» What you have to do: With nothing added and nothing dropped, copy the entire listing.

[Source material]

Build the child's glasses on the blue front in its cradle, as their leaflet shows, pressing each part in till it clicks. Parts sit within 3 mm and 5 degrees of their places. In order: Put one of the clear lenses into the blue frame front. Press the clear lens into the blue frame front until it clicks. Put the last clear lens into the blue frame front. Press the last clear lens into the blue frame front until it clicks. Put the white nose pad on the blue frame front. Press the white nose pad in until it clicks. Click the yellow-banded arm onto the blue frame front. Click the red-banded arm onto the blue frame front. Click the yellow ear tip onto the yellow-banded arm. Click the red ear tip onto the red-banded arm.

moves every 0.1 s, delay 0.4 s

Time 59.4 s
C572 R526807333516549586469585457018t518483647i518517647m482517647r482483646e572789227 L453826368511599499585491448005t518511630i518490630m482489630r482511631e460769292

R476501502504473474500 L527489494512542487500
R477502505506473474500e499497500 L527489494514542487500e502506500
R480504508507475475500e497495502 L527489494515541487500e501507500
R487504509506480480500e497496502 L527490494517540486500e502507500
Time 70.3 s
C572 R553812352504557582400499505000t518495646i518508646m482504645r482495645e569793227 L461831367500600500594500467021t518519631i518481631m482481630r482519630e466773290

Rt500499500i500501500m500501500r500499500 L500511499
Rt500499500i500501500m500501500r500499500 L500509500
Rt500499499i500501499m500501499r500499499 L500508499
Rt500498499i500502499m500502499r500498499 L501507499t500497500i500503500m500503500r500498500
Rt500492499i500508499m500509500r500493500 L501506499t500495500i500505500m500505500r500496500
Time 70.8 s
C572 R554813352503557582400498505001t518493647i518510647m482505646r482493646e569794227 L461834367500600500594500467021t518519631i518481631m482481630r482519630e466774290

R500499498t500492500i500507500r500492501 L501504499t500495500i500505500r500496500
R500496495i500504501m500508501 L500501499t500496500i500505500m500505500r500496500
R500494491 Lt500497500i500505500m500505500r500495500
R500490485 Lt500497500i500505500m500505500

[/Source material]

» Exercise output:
Build the child's glasses on the blue front in its cradle, as their leaflet shows, pressing each part in till it clicks. Parts sit within 3 mm and 5 degrees of their places. In order: Put one of the clear lenses into the blue frame front. Press the clear lens into the blue frame front until it clicks. Put the last clear lens into the blue frame front. Press the last clear lens into the blue frame front until it clicks. Put the white nose pad on the blue frame front. Press the white nose pad in until it clicks. Click the yellow-banded arm onto the blue frame front. Click the red-banded arm onto the blue frame front. Click the yellow ear tip onto the yellow-banded arm. Click the red ear tip onto the red-banded arm.

moves every 0.1 s, delay 0.4 s

Time 59.4 s
C572 R526807333516549586469585457018t518483647i518517647m482517647r482483646e572789227 L453826368511599499585491448005t518511630i518490630m482489630r482511631e460769292

R476501502504473474500 L527489494512542487500
R477502505506473474500e499497500 L527489494514542487500e502506500
R480504508507475475500e497495502 L527489494515541487500e501507500
R487504509506480480500e497496502 L527490494517540486500e502507500
Time 70.3 s
C572 R553812352504557582400499505000t518495646i518508646m482504645r482495645e569793227 L461831367500600500594500467021t518519631i518481631m482481630r482519630e466773290

Rt500499500i500501500m500501500r500499500 L500511499
Rt500499500i500501500m500501500r500499500 L500509500
Rt500499499i500501499m500501499r500499499 L500508499
Rt500498499i500502499m500502499r500498499 L501507499t500497500i500503500m500503500r500498500
Rt500492499i500508499m500509500r500493500 L501506499t500495500i500505500m500505500r500496500
Time 70.8 s
C572 R554813352503557582400498505001t518493647i518510647m482505646r482493646e569794227 L461834367500600500594500467021t518519631i518481631m482481630r482519630e466774290

R500499498t500492500i500507500r500492501 L501504499t500495500i500505500r500496500
R500496495i500504501m500508501 L500501499t500496500i500505500m500505500r500496500
R500494491 Lt500497500i500505500m500505500r500495500
R500490485 Lt500497500i500505500m500505500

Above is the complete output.